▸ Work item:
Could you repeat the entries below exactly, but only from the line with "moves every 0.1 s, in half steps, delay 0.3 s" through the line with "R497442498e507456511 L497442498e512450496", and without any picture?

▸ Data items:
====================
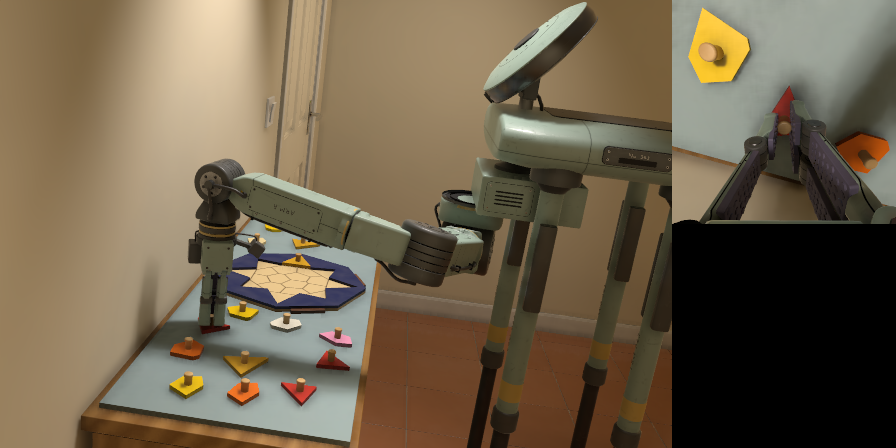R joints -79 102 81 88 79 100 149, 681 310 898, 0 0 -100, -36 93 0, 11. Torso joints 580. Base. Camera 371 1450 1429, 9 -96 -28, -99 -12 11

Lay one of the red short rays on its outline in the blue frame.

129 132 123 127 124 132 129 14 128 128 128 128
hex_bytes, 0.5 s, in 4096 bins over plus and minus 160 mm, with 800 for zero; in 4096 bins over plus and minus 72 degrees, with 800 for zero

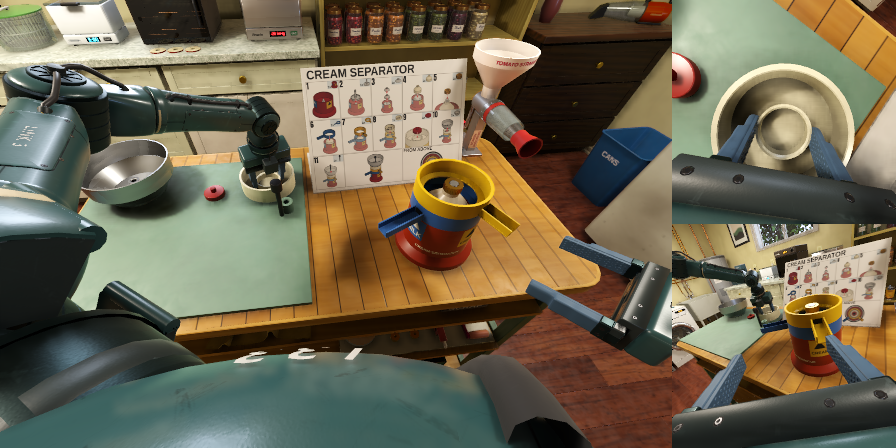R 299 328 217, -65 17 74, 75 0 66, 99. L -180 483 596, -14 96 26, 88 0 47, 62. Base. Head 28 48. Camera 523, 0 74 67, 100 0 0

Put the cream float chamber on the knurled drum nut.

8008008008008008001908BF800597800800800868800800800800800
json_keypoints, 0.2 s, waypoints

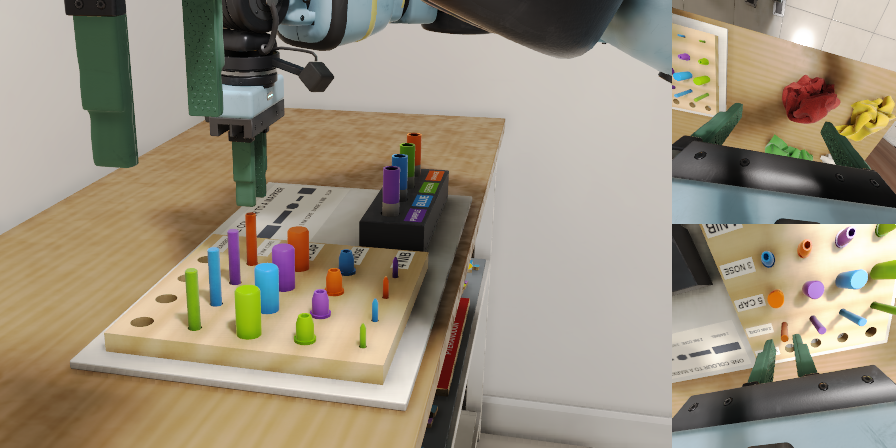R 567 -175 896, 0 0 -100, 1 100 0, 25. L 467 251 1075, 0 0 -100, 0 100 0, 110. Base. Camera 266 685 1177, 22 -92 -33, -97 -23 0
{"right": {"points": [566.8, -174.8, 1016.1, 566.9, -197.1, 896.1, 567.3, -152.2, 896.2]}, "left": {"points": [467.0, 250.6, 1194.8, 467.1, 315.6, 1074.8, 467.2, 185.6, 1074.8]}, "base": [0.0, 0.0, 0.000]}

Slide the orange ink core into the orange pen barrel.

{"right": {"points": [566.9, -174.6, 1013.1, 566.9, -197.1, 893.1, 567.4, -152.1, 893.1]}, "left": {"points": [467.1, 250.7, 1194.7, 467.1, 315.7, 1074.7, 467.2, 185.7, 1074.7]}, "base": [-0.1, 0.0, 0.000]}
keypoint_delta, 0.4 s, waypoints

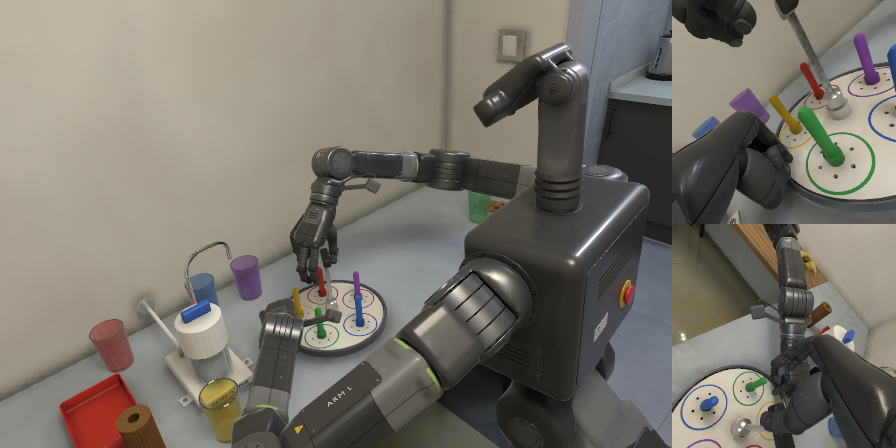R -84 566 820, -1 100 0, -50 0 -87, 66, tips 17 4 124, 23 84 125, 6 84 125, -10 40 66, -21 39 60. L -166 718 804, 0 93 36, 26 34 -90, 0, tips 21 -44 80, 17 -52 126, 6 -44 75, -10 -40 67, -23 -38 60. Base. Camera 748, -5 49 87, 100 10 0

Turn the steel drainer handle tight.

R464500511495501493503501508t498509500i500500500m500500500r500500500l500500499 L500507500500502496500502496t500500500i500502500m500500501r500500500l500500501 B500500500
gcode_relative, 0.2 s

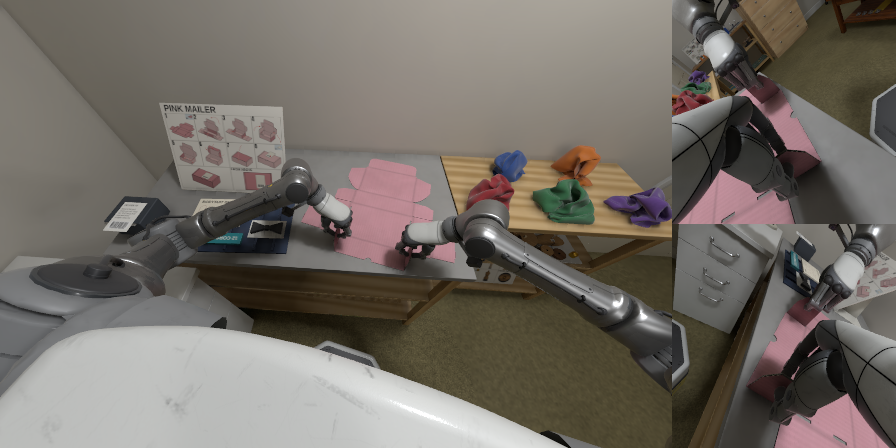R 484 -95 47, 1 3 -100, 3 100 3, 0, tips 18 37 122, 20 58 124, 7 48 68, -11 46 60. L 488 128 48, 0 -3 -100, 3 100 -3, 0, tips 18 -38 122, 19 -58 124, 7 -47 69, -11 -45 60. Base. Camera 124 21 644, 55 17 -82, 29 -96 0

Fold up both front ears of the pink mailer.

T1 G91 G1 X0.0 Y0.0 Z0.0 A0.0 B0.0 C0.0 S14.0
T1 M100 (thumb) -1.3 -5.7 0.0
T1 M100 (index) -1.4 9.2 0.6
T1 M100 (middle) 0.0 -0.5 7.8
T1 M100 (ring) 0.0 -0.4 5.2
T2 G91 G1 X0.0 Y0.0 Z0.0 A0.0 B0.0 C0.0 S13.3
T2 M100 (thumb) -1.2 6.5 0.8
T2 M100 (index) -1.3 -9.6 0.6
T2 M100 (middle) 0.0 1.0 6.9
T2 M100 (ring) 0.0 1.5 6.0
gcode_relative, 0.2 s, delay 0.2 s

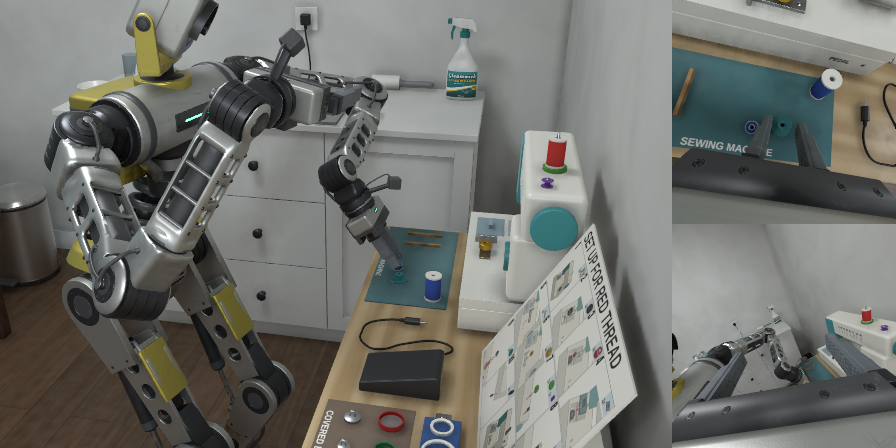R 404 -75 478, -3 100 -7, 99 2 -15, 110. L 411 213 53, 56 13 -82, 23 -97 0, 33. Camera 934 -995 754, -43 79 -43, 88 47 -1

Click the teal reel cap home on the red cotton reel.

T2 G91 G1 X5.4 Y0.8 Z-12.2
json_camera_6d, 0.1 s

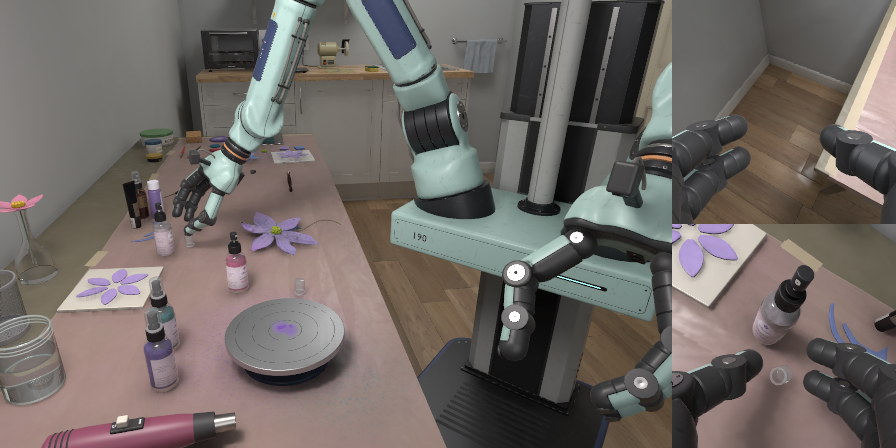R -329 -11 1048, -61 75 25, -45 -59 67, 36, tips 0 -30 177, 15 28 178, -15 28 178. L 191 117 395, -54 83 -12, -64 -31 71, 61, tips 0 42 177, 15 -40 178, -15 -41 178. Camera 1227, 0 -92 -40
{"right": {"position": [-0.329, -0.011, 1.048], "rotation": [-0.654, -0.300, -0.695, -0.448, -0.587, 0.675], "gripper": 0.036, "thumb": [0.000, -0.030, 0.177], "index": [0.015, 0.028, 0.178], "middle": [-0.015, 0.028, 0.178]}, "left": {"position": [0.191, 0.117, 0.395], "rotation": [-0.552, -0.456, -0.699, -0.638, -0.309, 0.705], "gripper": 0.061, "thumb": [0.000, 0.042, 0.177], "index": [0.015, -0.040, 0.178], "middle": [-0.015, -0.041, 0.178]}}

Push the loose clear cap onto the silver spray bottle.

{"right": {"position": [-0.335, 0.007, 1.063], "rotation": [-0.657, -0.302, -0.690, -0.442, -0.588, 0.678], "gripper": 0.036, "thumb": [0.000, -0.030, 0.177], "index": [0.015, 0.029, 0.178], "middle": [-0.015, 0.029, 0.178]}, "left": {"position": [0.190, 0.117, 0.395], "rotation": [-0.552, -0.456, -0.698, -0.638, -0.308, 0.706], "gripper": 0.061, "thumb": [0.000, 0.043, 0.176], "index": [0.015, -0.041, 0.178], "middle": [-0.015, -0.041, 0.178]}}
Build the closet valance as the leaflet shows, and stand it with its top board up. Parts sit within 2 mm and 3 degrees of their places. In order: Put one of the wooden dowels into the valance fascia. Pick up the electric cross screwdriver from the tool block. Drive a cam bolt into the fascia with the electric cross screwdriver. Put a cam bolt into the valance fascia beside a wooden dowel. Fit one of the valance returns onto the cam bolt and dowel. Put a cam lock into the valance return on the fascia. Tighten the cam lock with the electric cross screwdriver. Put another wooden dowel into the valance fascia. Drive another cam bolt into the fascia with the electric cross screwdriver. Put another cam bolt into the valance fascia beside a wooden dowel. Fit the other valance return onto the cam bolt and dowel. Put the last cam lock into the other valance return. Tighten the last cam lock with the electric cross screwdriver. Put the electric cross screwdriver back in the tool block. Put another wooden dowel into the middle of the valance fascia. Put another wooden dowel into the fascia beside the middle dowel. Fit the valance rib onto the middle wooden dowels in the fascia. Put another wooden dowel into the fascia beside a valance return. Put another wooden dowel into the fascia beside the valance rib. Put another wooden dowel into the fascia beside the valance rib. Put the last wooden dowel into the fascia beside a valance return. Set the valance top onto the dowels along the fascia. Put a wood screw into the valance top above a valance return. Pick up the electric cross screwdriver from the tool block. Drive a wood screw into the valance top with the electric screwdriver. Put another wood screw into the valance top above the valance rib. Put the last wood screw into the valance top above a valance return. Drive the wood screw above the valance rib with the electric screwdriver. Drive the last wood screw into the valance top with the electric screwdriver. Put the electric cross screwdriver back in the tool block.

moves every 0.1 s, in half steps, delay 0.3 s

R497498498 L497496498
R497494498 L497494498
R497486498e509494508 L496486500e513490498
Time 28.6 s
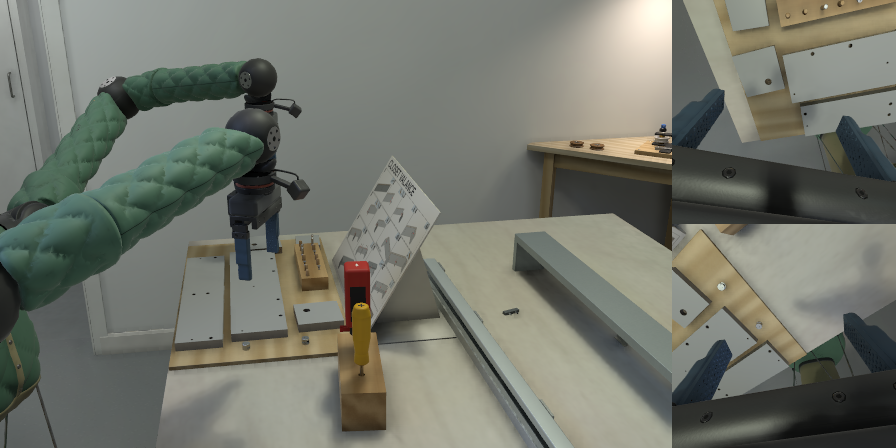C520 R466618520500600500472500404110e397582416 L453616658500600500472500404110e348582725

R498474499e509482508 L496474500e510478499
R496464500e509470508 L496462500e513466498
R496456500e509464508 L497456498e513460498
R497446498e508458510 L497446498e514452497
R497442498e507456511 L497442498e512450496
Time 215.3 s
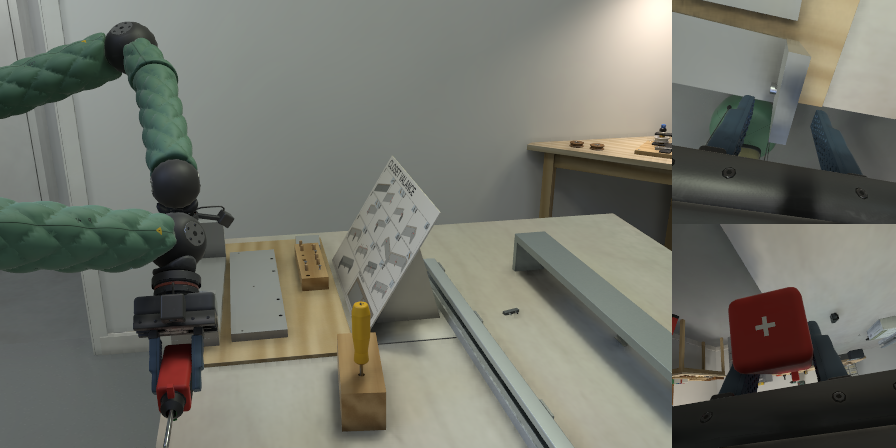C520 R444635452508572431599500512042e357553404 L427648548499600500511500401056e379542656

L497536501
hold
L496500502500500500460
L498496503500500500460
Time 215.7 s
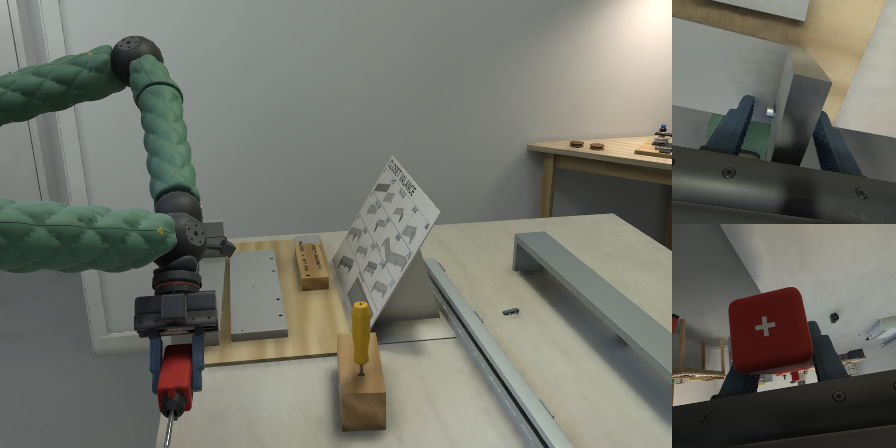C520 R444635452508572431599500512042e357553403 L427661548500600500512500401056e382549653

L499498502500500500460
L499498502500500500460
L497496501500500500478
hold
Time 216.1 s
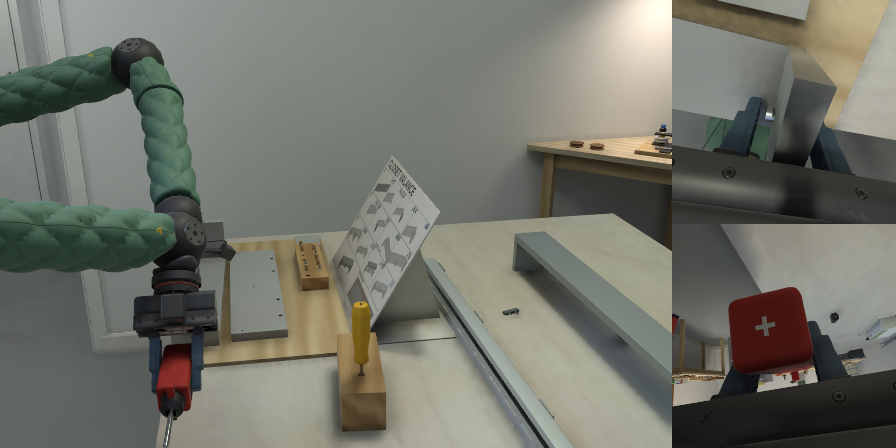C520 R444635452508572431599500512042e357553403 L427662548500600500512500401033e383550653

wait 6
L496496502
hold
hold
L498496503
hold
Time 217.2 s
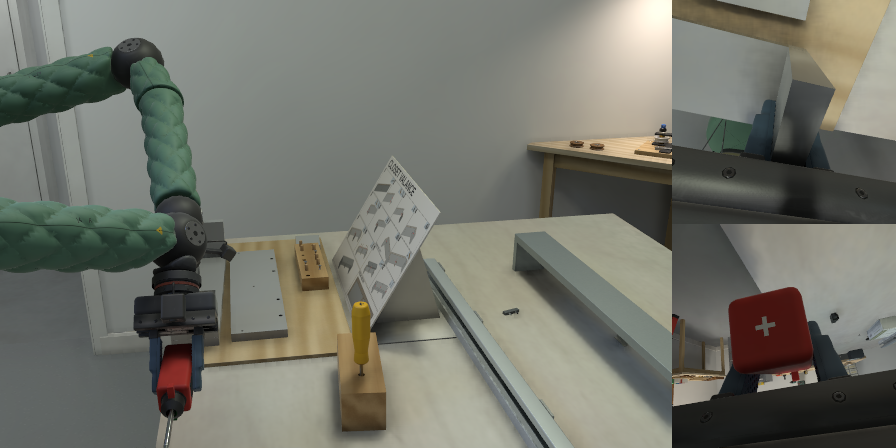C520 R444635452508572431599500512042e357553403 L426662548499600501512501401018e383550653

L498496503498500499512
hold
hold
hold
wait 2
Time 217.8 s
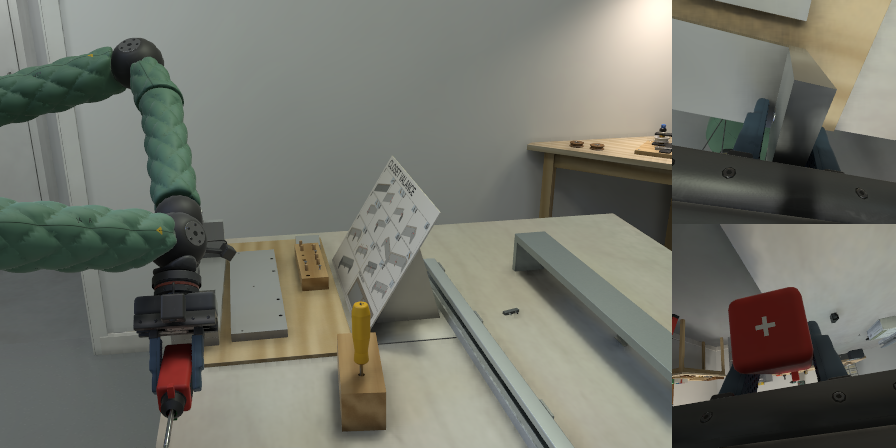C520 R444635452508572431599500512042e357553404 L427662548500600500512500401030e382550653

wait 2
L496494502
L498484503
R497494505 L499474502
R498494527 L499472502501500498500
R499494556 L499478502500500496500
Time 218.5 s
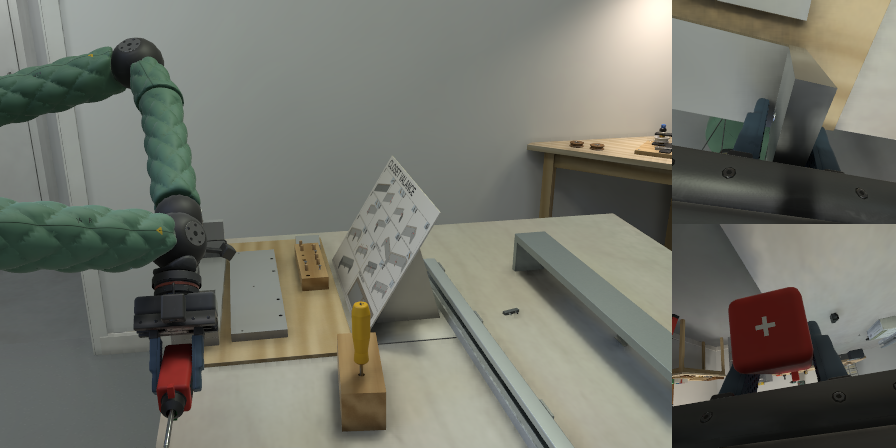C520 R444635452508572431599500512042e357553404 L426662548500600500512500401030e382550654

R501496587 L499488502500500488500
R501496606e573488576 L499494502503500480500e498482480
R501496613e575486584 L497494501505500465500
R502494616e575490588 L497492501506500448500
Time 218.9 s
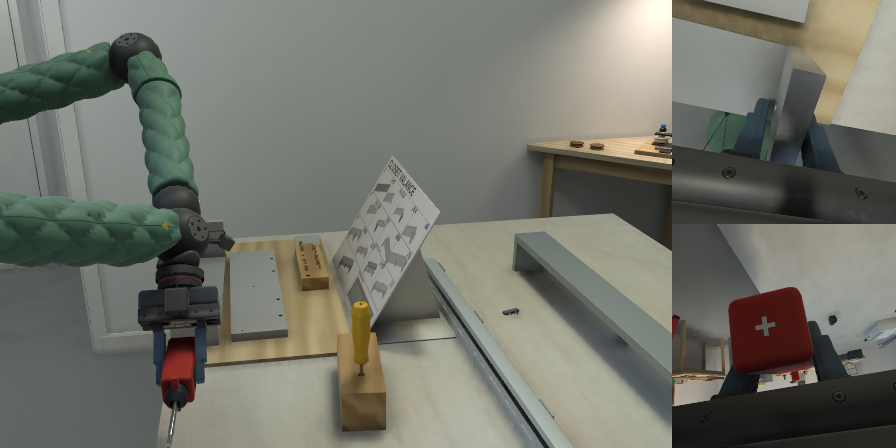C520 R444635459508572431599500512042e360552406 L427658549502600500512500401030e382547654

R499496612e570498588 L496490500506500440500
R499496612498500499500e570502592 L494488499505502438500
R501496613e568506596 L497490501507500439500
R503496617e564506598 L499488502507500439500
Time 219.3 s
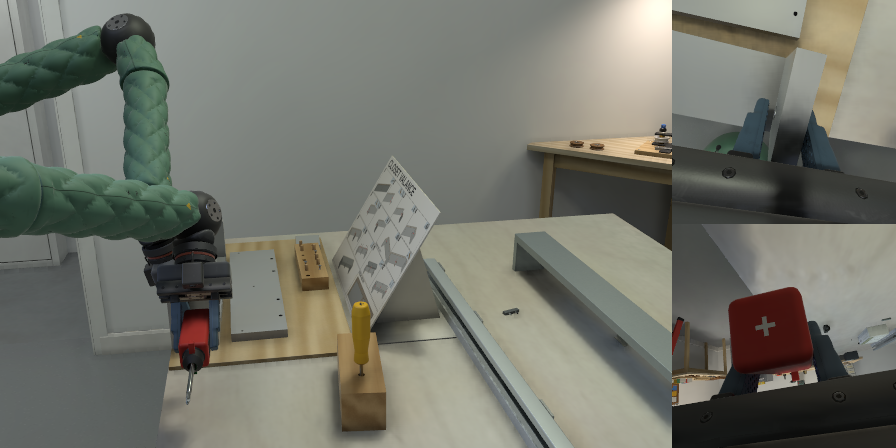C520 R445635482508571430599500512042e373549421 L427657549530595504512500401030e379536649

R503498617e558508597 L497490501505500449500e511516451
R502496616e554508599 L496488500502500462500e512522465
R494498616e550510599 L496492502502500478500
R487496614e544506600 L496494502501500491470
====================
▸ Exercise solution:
moves every 0.1 s, in half steps, delay 0.3 s

R497498498 L497496498
R497494498 L497494498
R497486498e509494508 L496486500e513490498
Time 28.6 s
C520 R466618520500600500472500404110e397582416 L453616658500600500472500404110e348582725

R498474499e509482508 L496474500e510478499
R496464500e509470508 L496462500e513466498
R496456500e509464508 L497456498e513460498
R497446498e508458510 L497446498e514452497
R497442498e507456511 L497442498e512450496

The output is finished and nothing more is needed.